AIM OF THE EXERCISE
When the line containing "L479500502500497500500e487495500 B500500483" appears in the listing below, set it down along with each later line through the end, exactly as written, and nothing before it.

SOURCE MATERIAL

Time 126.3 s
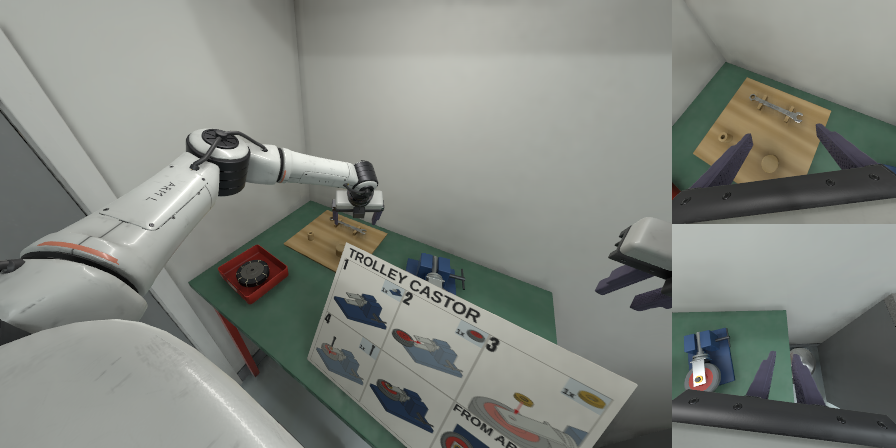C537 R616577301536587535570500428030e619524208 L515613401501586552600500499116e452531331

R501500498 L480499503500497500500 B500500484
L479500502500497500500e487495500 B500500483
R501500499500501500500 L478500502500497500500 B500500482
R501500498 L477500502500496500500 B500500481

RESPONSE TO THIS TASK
L479500502500497500500e487495500 B500500483
R501500499500501500500 L478500502500497500500 B500500482
R501500498 L477500502500496500500 B500500481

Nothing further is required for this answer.